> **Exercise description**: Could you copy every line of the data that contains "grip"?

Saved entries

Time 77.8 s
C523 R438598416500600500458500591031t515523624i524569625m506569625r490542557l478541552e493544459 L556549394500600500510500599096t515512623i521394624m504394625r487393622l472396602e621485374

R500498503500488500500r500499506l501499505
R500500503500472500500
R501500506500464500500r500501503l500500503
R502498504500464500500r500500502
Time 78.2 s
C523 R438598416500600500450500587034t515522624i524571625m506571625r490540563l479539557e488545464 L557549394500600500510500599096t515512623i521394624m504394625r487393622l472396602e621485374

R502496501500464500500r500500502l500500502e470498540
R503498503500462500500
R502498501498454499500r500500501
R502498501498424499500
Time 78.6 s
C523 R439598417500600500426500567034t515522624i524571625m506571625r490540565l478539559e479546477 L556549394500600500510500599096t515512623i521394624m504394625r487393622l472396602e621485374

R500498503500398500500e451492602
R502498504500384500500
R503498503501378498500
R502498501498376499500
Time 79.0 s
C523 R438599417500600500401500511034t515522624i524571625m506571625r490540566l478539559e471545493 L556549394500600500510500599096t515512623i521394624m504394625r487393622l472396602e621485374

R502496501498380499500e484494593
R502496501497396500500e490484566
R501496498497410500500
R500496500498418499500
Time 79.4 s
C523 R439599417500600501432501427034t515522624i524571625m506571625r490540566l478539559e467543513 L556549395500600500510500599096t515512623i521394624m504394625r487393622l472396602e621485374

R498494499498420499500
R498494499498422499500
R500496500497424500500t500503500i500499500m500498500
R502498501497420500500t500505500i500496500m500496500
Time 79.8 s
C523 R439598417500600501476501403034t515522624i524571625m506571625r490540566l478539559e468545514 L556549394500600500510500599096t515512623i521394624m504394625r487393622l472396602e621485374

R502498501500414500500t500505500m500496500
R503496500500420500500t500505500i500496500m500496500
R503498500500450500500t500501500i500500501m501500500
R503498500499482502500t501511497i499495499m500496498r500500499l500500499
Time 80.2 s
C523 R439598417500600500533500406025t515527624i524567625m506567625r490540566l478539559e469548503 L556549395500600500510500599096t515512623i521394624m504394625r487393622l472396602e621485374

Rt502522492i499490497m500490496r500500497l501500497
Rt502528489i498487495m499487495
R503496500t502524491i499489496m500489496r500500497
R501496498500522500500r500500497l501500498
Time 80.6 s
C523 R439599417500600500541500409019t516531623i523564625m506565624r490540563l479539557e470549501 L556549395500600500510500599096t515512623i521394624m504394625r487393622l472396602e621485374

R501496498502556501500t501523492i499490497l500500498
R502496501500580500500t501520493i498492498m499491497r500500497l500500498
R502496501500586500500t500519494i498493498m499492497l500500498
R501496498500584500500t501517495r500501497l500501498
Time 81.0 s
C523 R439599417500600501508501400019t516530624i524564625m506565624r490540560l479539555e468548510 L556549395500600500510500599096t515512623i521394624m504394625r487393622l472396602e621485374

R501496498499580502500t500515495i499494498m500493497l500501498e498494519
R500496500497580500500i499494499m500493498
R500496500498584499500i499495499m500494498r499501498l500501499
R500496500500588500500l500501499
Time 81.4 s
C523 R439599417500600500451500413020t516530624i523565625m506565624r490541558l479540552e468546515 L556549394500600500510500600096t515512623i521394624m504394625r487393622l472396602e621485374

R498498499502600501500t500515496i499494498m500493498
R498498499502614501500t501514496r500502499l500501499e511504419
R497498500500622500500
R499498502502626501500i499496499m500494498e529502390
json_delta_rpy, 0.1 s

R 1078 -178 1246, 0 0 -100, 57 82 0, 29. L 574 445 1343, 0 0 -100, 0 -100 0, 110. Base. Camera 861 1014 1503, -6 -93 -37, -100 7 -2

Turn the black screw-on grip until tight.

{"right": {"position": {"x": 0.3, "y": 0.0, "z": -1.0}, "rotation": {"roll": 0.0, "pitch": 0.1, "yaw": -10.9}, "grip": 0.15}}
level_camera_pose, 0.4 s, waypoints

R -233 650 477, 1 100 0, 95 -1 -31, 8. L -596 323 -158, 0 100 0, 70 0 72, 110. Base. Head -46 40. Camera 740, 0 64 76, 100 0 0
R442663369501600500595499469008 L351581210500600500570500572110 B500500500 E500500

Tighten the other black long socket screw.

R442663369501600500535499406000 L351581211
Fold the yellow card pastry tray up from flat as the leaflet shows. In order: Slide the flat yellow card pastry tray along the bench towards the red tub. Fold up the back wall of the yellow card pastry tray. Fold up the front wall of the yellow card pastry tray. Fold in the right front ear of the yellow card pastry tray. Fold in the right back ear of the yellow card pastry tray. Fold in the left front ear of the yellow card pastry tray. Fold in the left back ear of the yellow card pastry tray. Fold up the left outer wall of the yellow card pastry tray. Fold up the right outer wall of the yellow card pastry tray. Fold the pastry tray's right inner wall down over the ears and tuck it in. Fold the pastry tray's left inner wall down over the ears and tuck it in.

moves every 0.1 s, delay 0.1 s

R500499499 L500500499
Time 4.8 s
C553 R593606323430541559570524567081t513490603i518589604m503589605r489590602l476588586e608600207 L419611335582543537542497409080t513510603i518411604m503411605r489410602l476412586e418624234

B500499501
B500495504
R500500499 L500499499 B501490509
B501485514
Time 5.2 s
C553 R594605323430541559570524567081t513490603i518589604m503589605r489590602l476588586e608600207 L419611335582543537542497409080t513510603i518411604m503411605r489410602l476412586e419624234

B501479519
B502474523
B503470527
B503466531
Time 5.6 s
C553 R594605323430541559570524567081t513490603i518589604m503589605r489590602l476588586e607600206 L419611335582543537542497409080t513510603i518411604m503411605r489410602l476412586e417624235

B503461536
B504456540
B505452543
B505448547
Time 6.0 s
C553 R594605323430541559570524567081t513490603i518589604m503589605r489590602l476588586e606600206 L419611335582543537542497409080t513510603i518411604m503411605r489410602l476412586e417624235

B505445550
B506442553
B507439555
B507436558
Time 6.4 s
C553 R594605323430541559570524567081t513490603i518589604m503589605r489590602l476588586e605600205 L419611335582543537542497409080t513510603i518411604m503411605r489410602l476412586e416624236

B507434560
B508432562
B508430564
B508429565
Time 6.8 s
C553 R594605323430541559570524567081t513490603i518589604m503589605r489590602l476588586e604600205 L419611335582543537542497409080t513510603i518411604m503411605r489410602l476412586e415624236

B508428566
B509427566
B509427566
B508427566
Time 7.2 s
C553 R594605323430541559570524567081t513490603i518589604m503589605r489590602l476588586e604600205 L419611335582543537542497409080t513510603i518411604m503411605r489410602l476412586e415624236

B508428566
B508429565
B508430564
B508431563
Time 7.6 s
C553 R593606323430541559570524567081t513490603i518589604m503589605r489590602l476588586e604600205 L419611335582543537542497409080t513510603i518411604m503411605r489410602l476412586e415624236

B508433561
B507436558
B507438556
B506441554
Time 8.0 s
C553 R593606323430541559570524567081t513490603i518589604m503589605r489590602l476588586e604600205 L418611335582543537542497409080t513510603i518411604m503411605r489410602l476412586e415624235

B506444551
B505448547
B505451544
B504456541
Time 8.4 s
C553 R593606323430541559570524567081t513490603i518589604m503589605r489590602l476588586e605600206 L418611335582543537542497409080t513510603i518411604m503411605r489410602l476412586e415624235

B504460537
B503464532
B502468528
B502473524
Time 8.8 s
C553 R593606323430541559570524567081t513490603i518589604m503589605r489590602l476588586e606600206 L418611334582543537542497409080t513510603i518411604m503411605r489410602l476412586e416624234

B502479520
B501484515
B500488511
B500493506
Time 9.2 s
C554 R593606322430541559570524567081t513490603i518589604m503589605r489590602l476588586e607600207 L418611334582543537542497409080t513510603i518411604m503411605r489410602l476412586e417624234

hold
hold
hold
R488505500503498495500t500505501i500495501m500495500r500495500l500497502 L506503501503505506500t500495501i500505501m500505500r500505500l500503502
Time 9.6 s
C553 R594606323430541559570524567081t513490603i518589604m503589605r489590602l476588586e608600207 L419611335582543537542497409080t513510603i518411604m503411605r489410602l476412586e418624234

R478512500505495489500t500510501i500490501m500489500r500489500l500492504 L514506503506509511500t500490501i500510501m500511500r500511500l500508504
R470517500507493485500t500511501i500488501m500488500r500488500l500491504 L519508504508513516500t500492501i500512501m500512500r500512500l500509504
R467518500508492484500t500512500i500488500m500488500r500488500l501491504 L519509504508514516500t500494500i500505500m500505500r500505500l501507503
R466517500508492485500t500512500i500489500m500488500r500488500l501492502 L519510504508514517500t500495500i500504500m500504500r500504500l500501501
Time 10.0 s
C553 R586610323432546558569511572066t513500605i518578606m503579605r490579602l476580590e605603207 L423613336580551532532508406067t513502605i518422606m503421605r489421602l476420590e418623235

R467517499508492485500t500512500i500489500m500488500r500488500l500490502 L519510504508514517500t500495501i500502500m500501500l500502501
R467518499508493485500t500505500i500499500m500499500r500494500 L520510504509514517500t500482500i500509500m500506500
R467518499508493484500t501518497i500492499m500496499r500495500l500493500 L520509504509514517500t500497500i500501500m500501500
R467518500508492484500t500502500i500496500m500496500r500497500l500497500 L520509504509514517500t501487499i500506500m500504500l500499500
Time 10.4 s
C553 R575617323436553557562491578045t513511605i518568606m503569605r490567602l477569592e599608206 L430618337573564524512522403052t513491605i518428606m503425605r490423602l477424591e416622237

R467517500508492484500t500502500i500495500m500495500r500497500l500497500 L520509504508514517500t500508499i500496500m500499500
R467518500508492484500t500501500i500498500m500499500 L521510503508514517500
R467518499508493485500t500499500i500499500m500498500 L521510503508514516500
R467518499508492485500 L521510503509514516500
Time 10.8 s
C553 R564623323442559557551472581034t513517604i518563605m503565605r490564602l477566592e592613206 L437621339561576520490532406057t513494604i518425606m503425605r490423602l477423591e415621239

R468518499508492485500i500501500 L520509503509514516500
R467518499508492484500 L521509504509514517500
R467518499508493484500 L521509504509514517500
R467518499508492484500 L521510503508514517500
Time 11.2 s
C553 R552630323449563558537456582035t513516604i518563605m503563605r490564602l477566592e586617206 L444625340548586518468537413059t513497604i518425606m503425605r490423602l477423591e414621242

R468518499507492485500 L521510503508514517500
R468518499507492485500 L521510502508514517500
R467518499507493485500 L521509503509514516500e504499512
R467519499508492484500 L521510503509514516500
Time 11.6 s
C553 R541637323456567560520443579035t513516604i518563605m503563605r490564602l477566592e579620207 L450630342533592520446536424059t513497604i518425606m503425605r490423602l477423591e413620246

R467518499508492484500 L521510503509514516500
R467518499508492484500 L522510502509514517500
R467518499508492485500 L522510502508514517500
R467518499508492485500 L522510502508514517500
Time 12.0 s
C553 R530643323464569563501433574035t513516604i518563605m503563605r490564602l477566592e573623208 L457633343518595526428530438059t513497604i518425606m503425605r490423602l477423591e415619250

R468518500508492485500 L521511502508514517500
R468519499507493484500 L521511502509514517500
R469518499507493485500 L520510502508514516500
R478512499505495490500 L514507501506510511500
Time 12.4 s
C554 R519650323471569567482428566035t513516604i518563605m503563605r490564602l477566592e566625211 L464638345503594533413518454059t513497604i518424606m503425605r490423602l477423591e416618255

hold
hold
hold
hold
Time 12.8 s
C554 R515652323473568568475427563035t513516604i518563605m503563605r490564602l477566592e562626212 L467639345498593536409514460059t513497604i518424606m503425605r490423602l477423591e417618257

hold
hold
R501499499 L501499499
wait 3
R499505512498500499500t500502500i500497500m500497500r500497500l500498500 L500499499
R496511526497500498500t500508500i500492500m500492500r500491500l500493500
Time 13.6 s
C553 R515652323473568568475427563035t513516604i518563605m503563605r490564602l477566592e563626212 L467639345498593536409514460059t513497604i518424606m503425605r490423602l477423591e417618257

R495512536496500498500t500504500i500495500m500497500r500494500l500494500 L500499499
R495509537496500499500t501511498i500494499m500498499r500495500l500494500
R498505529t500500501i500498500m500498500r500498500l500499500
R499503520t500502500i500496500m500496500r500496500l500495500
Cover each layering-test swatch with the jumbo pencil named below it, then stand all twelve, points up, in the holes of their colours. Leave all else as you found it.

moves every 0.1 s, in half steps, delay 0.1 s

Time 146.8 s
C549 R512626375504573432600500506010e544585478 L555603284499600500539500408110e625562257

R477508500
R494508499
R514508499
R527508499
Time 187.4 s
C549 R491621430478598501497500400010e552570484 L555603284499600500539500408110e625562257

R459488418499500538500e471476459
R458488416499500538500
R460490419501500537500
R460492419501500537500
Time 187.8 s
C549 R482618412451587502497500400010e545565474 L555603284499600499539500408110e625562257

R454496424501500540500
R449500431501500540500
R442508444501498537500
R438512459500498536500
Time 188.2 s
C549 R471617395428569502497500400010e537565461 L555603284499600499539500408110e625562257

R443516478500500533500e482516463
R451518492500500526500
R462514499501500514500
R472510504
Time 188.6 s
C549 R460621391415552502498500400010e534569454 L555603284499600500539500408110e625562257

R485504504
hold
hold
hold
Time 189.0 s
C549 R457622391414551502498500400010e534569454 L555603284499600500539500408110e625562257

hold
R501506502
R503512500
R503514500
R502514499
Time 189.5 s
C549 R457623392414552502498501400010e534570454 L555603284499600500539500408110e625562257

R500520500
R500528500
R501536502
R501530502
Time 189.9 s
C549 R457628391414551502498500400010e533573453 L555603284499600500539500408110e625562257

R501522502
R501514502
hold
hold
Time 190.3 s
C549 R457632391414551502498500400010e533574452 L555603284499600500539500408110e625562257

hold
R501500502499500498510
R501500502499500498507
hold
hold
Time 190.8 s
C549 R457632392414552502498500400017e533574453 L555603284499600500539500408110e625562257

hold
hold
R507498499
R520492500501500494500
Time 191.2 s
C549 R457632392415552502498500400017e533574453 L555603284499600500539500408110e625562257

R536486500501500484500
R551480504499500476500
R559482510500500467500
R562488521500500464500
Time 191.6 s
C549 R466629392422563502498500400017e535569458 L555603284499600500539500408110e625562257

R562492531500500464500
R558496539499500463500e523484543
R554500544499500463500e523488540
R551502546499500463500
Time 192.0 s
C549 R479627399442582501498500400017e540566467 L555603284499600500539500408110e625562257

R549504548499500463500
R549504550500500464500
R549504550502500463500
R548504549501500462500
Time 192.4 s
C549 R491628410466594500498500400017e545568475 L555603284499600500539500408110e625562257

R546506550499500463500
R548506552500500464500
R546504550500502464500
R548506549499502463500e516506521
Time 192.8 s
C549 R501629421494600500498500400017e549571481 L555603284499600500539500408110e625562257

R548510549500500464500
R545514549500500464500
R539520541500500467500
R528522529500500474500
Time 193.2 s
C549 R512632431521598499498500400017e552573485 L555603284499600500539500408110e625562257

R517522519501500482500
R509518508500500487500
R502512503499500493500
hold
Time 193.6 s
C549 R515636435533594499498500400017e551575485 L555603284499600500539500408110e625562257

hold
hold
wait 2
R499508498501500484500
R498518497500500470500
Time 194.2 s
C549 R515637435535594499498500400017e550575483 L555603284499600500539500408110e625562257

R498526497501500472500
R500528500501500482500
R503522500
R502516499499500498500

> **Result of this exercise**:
Turn the black screw-on grip until tight.
{"right": {"position": {"x": 0.3, "y": 0.0, "z": -1.0}, "rotation": {"roll": 0.0, "pitch": 0.1, "yaw": -10.9}, "grip": 0.15}}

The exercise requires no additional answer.